The American legal team for Burisma also wanted to improve relations between the gas firm, where Hunter Biden worked, and the U.S. embassy and USAID, the foreign aid arm, the memos show.
The Dec. 8, 2016 briefing memo prepared for Yovanovitch detailed the lobbying efforts by Blue Star.
“USAID spoke to Blue Star Strategies representative Sally Painter by phone and indicated that we would be open to discussing other forms of cooperation between USAID and Burisma, and agreed to meet with Burisma Government and Public Affairs representative Vadim Pozharskyi,” the memo to Yovanovitch explained. “In the November meeting, Pozharskyi briefed USAID on Burisma and the gas sector more broadly but did not propose specific ideas for cooperation.”
U.S. officials directly familiar with the Dec. 8, 2016 meeting confirmed it took place and that Yovanovich attended, but did not know whether the ambassador read the briefing memo beforehand.
After Yovanovitch met with Blue Star’s Tramantano, word surfaced in Ukraine that Zlochevsky had settled the second case against Burisma with a fine, and the Ukrainian news media was up in arms, critical that the owner and his company with Hunter Biden on its board had escaped more serious penalty.
One headline forwarded by email to the ambassador read, “Activists cry foul as courts, prosecutors clear Zlochevsky.”
“Lots of accusations/innuendo,” a State official wrote Yovanovitch and Kent on Dec. 29, 2016, forwarding another news article that alleged Burisma may have dumped natural gas into the market as a political payoff for getting off in the criminal case.
“Mentions Biden’s son and Kwasniewski are on board of Burisma, which allegedly had a subsidiary dump natural gas recently as a way to pay bribes” to Ukrainian officials, the State official wrote Yovanovitch.
A few hours later on that same day, the embassy’s deputy economic counselor followed up with Yovanovitch about the payoff allegations. “The dumping part is true,” the official wrote.
By early January 2017, as Vice President Joe Biden prepared to make a final visit to Ukraine before leaving office, officials around Yovanovitch worried the Burisma scandal might taint the visit. They forwarded news articles to the ambassador, some which were critical of the Bidens.
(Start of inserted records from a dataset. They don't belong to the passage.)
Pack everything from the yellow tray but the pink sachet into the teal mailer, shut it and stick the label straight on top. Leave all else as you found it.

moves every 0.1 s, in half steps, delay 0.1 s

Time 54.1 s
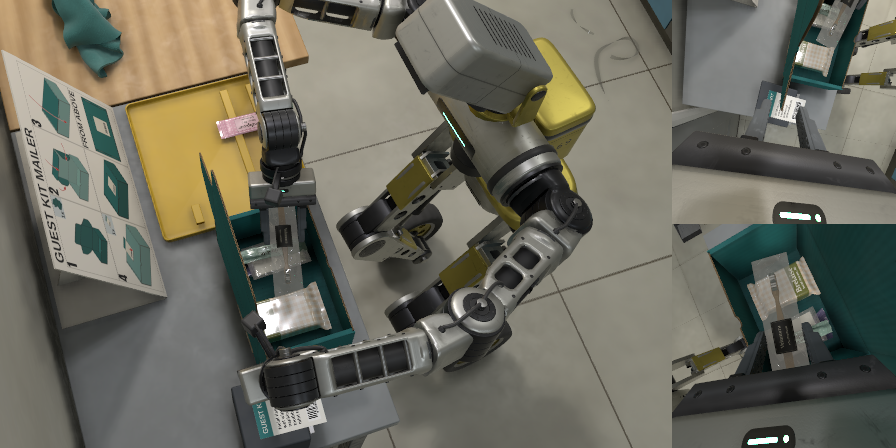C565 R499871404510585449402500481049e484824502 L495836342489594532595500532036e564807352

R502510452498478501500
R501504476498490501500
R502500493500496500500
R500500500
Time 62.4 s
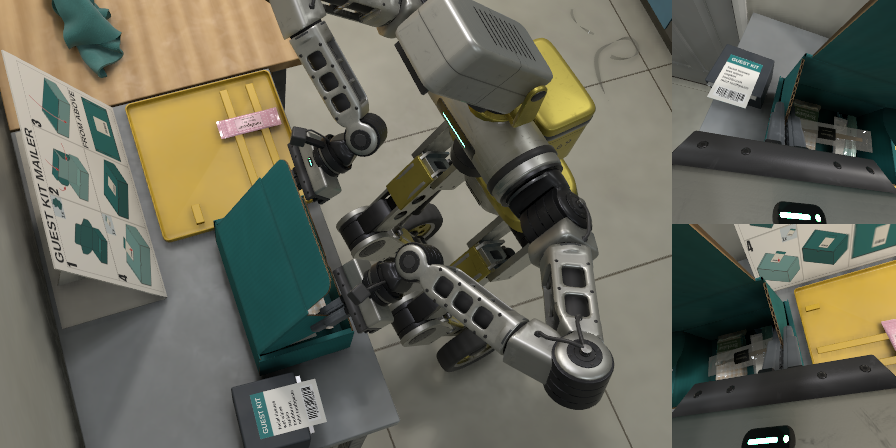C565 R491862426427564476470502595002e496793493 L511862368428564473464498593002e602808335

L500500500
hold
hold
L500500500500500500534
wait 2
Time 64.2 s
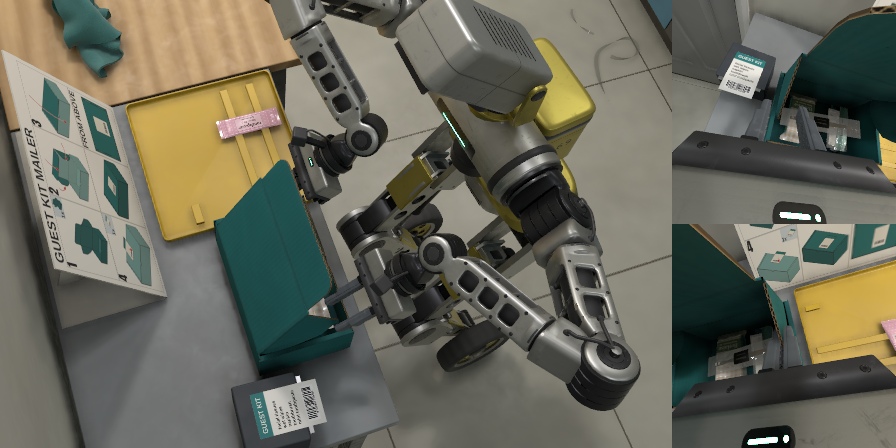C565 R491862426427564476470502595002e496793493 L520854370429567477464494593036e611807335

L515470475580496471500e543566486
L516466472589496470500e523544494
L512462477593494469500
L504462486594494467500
A Jan. 7, 2017 email from a State official to Yovanovitch, for instance, provided a summary of recent news reports about the impending Biden visit. “Ukrainian political scientists speculate on the purpose of the visit,” the email told Yovanovitch.
One of the speculations quoted in the memo was that Biden “has a business interest” in Ukraine because his son worked for Burisma. “Perhaps the behind the scenes part of the visit can be attributed to the fact that the Ukranian authorities guaranteed some business positions to the former Vice President and his family,” the memo quoted one Ukrainian figure as saying.
Kent had long feared the Bidens had created the appearance of a conflict of interest with the Burisma relationship and testified during impeachment he tried to warn the vice president about his concerns in 2015 but got rebuffed. As the media speculation about Biden’s last visit got more intense and nasty, Kent lamented to colleagues in a Jan. 17, 2017 email that copied Yovanovitch: “Burisma – gift that keeps on giving.”
For the Atlantic Council and Herbst, Kent’s line was prophetically, and literally, true.
On Jan. 13, 2017, Herbst emailed Kent that the Atlantic Council had just accepted a donation from Burisma.
“I wanted you to know before it becomes public that the Atlantic Council decided to accept support for its program from Burisma,” Herbst wrote. “We looked at the matter closely and weighed it over for a month. Information provided by the Cravath lawyer for Burisma in the London case was an important factor, although some uneasiness remains.”